I was infuriated by this lack of respect, as were a number of other followers of this young woman's post. The ire raised by such a negative comment was met with such force that the had attacked her quickly vanished. Everyone came to her defense, including her boyfriend, which did show that there was a large contingent of anglers who wanted to see her have fun fly fishing.

Unfortunately, I never found out what happened, whether she actually went out or if she was permanently scarred against fly fishing. Sadly, I am pretty sure she never went out due to the lack of respect for this young woman by a few people.

One other scenario happened, again in a social media fly fishing group, which raised the hackles on the back of my neck and ultimately made me take a break from social media as fun.

This scenario involved a young man holding his first trout caught on a fly rod, the fish held chest high above the water in the classic "grip-and-grin" position with arms extended out to the camera. The image was posted by the young man's guide, who gave the client's name as well as the dimensions of a truly magnificent fish. The guide congratulated his client on a job well done as well as a number of anglers who saw the post.

The fish, like I said was magnificent, virtually dwarfing the young man. Because of the size of the fish the young man had a recognizable death grip on his catch, one hand trying to wrap around the tail and one hand squeezing just below the gill plate.

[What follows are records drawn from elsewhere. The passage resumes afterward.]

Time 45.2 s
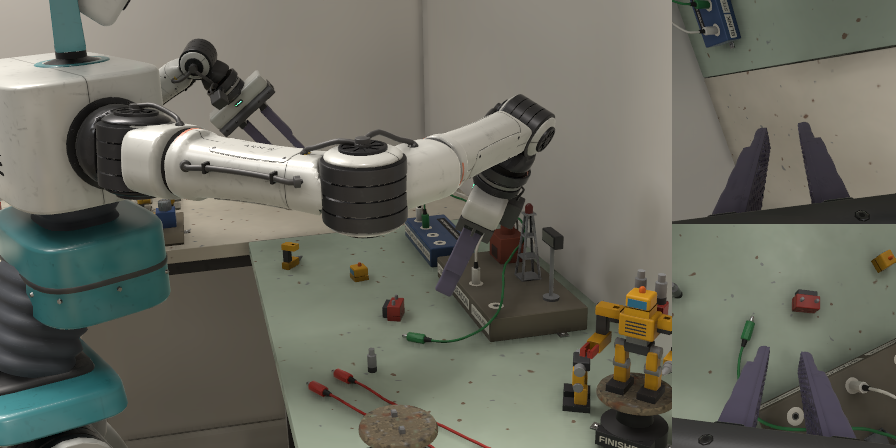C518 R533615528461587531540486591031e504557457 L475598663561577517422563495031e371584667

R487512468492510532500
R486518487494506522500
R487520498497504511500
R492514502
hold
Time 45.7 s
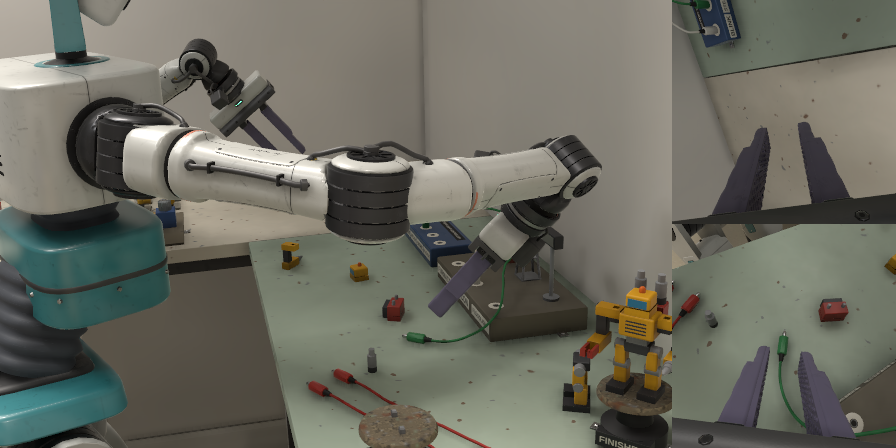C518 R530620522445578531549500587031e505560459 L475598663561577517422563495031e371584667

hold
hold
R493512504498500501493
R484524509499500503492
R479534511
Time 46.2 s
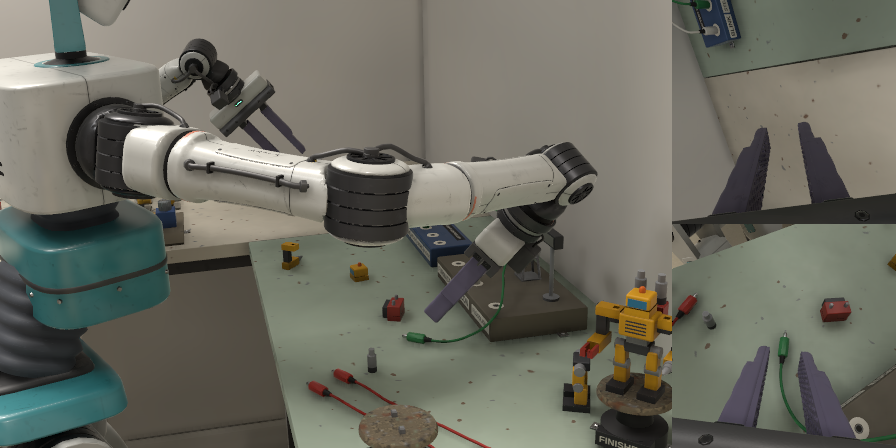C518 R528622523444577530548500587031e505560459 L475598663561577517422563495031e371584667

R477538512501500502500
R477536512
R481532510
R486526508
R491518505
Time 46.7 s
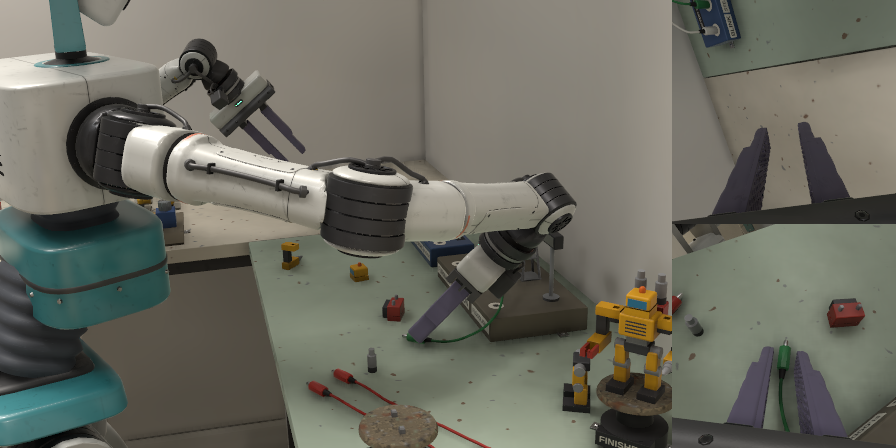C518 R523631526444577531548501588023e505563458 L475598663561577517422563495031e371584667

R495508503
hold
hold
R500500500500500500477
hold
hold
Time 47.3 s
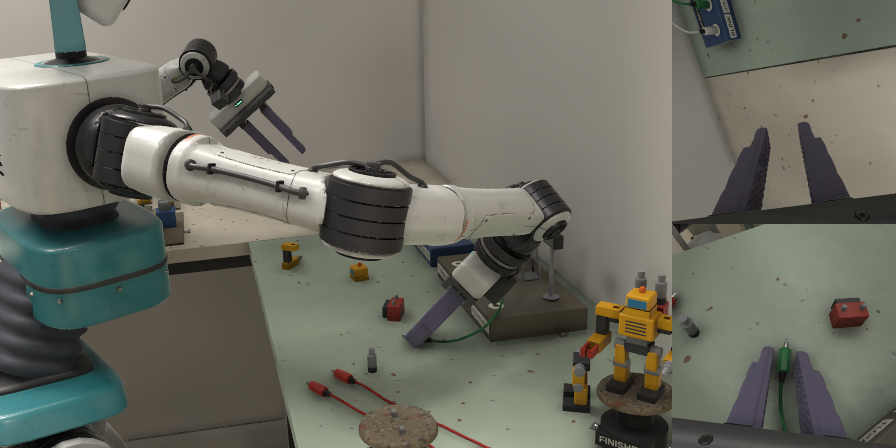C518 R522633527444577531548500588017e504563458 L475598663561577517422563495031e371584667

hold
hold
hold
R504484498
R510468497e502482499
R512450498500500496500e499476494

Unfortunately, from the looks of the picture, it did not appear that the fish was going to have an extended life back in the water even if it was a catch-and-release situation.

It did not take long for the young man to be attacked by a number of individuals about his handling of the fish. Luckily, there were those who defended the young man, including the guide who posted the image. The guide made a statement that he should have shown his client the proper way to hold a fish of this magnitude. Unfortunately, in the heat of the moment this quality lesson was pushed to the sidelines.

Even with the statement from the guide, the negative comments continued pouring in until the guide made the decision to pull the post. I spoke with the guide a few weeks later and asked him what prompted him to pull the post. He told me, with a quiver in his voice, that the longer the post remained up the more derogatory the names for his client got.

He commented on how horrible he felt for exposing his client to this kind of disrespect online and was told that the young man no longer wished to fish by the young man's father. The guide was told it was not his fault but the fault of the disrespectful comments made towards the young man who simply had not learned the correct way to hold a fish.

In conclusion, respect others and if you find something wrong or disagreeable with either a statement or an image, do some research about the situation before making a comment. If there is a correction to be made, find a way to suggest a change without being derogatory towards someone.

Remember, to be respected one must show respect for others!!!